Ia lantas menyinggung tentang Pilpres 2019.

"Ngapain kemarin kompetisi ada dua capres kalau ujung-ujungnya hanya satu juga (hanya koalisi, tak ada oposisi)," ucap Hidayat, Senin (21/10/2019).

"Ya berkompetisi itu ada konsekuensinya, jadi kami ingin menyelamatkan demokrasi," imbuhnya.

Lebih lanjut lagi Hidayat menyampaikan terdapat tiga alasan PKS tetap menjadi oposisi.

Alasan pertama yakni PKS ingin tetap konsisten terhadap sikapnya selama ini.

Kekalahan dalam Pilpres 2019 lalu seharusnya tidak lantas menyebabkan partai masuk dalam koalisi.

"Rasional dalam berpolitik adalah ada kompetisi, yang menang silahkan memimpin, yang kalah ya di luar (pemerintahan)," kata Hidayat.

Kedua, Hidayat menyebut PKS juga ingin konsisten terhadap sikap politik selama ini.

Seperti diketahui, PKS sudah menegaskan akan tetap menjadi oposisi untuk lima tahun ke depan. 

Dan alasan ketiga yakni PKS mempertimbangkan suara dewan konstituen.

Menurutnya, sebagian besar pendukung PKS menginginkan partai tersebut tetap menjadi oposisi.

Meskipun Gerindra hampir pasti masuk koalisi, Hidayat meyakini PKS tidak akan sendirian menjadi oposisi.

"Enggak, enggak akan sendirian (jadi oposisi). Lihat aja, enggak akan sendirian," ungkapnya.

Sementara itu , terkait pemanggilan Prabowo ke Istana Negara, Hidayat menyatakan hal tersebut merupakan hak pihak yang bersangkutan.

"Itu adalah domain presiden untuk mengundang, dan itu adalah hak Gerindra untuk menerima atau tak menerima," ucap Hidayat, seperti dikutip TribunWow.com dari Tribunnews.com, Senin (21/10/2019).

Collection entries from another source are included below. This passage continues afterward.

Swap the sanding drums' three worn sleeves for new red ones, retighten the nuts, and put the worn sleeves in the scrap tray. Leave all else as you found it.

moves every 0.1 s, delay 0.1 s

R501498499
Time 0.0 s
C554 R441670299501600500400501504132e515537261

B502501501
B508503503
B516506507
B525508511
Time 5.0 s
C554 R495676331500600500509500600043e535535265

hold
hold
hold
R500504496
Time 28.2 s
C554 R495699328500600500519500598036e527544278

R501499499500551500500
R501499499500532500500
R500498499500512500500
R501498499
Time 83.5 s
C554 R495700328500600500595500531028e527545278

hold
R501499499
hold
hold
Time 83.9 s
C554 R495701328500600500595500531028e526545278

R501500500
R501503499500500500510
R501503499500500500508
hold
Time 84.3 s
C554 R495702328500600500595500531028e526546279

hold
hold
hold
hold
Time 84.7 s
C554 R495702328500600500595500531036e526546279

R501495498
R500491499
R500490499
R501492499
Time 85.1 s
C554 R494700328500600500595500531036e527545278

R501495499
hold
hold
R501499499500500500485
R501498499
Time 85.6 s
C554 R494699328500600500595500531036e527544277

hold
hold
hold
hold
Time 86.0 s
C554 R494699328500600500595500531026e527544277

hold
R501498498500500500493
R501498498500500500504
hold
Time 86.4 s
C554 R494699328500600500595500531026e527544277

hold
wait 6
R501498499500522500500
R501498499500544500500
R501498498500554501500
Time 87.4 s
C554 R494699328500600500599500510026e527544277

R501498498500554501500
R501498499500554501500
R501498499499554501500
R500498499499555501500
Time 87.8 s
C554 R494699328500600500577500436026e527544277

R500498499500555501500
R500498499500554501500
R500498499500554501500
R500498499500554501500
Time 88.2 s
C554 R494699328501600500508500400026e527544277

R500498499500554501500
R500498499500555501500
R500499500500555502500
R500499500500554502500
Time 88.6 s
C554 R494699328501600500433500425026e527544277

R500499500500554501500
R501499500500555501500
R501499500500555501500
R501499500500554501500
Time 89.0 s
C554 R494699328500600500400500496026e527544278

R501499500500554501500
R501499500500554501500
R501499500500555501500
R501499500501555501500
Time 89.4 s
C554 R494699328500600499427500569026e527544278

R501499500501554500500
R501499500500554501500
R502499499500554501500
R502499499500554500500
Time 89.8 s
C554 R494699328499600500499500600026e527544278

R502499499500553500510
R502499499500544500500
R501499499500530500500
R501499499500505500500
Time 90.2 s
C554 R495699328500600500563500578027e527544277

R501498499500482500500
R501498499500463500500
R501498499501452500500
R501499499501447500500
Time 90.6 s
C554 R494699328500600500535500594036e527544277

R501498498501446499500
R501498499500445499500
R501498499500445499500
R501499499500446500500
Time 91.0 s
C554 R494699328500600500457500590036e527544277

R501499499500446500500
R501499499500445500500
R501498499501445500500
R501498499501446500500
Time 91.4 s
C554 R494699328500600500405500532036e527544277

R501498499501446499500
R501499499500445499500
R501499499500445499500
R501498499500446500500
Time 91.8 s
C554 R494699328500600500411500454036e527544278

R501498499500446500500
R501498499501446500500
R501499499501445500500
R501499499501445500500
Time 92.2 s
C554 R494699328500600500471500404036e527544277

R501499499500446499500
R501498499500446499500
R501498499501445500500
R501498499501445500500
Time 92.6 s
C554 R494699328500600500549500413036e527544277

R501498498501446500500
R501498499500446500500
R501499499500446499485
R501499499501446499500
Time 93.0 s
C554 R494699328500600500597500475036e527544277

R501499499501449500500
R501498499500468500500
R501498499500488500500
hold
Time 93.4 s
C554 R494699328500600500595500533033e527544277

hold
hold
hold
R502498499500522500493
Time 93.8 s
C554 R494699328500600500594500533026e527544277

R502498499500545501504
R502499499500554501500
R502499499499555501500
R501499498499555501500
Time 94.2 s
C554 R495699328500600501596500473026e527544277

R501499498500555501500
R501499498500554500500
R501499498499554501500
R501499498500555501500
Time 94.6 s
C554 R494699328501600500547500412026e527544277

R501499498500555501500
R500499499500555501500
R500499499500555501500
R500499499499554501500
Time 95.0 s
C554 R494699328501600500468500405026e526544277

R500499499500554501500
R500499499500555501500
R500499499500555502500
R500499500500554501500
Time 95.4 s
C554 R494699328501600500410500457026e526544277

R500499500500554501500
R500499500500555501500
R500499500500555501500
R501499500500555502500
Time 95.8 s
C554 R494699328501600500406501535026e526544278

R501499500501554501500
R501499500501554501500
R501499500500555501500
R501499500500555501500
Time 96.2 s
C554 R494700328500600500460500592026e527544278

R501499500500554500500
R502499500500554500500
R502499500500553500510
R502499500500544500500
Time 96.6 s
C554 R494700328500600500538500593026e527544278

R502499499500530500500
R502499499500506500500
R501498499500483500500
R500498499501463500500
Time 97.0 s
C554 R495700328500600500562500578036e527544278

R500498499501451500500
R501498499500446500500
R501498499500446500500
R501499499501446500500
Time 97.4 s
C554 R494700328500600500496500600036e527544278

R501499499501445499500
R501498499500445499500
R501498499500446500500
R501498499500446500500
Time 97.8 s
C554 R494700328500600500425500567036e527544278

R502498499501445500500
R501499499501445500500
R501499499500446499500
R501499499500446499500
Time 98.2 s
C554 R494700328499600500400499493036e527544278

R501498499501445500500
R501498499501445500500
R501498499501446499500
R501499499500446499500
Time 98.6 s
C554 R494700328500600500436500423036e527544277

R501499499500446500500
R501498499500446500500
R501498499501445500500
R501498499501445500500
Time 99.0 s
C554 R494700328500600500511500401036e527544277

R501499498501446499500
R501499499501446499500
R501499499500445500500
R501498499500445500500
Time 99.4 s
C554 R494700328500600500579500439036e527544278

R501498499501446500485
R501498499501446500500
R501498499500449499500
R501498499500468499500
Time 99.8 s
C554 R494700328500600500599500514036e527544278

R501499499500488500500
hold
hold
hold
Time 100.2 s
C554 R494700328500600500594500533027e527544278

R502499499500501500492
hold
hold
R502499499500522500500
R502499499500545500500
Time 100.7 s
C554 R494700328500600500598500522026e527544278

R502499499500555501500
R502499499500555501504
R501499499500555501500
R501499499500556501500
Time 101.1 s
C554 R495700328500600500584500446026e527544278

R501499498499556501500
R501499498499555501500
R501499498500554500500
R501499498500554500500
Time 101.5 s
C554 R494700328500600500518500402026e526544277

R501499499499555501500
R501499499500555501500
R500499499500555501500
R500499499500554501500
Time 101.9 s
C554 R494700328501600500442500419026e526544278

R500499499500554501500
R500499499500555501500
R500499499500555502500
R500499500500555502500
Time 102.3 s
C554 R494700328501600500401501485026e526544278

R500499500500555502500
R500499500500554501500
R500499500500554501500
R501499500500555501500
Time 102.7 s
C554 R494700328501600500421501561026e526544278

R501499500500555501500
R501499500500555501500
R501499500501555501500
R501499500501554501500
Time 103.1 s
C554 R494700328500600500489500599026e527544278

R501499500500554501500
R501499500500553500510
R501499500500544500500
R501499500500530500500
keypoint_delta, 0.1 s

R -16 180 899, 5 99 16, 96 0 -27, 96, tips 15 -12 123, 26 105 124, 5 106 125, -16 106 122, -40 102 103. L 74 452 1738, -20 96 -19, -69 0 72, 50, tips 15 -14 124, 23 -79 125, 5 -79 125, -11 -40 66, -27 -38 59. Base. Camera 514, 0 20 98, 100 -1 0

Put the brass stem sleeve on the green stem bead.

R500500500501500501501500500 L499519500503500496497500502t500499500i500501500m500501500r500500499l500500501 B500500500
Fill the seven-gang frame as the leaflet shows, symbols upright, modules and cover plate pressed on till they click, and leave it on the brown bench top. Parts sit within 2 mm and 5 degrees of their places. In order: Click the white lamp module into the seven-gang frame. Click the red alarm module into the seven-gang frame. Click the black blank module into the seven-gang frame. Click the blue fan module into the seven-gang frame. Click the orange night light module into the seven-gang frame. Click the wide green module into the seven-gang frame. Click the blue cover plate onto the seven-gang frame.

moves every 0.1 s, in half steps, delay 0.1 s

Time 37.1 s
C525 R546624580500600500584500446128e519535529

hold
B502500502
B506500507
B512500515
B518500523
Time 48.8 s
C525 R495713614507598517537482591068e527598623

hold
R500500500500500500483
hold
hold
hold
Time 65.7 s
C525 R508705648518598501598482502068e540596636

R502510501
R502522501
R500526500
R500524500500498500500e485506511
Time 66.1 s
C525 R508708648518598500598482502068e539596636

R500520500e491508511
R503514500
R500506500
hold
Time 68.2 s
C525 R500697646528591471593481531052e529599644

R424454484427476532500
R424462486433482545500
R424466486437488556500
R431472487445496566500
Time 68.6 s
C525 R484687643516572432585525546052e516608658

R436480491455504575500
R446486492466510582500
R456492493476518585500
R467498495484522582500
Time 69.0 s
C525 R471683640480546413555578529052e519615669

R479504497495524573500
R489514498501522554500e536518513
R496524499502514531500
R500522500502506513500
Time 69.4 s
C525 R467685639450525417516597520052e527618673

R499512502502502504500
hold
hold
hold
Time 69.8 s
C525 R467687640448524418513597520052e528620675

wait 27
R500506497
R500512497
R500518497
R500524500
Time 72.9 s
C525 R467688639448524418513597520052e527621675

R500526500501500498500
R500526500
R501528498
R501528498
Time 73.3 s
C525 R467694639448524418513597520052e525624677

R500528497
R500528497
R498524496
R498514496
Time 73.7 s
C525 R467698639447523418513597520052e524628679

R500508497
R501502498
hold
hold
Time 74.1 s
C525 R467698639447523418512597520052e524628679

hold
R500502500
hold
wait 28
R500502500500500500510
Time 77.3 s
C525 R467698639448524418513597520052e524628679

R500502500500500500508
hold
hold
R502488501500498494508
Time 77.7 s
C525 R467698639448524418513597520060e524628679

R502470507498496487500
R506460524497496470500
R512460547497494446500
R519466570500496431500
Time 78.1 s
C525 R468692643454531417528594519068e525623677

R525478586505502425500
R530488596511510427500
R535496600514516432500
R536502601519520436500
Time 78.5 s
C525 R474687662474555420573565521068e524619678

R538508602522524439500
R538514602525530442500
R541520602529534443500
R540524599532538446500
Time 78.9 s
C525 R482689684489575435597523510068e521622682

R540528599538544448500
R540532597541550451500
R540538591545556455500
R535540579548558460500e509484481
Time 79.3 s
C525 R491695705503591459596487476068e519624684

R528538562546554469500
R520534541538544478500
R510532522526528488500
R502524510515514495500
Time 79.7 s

Ia lantas menyebut masyarakat akan memberikan penilaian pada pemilu yang akan datang.

"Semua silakan lakukan hak masing-masing, rakyat akan menilai, dan rakyat akan memberikan keputusannya pada Pemiku akan datang," ujarnya.

Terkait pernyataan Prabowo yang diminta menjadi Menteri Pertahanan, Hidayat berharap Ketua Umum Partai Gerindra itu dapat mempertanggungjawabkan keputusan tersebut.

Hidayat juga berharap Prabowo dapat melaksanakan amanah dengan baik.

"Betul-betul mempertanggungjawabkan pilihannya dan amanah yang diambil betul-betul dijalankan sehingga sukses melaksanakan amanahnya," tutur Hidayat.

Ia juga menyebut PKS tak merasa ditinggalkan oleh Gerindra sebagai oposisi.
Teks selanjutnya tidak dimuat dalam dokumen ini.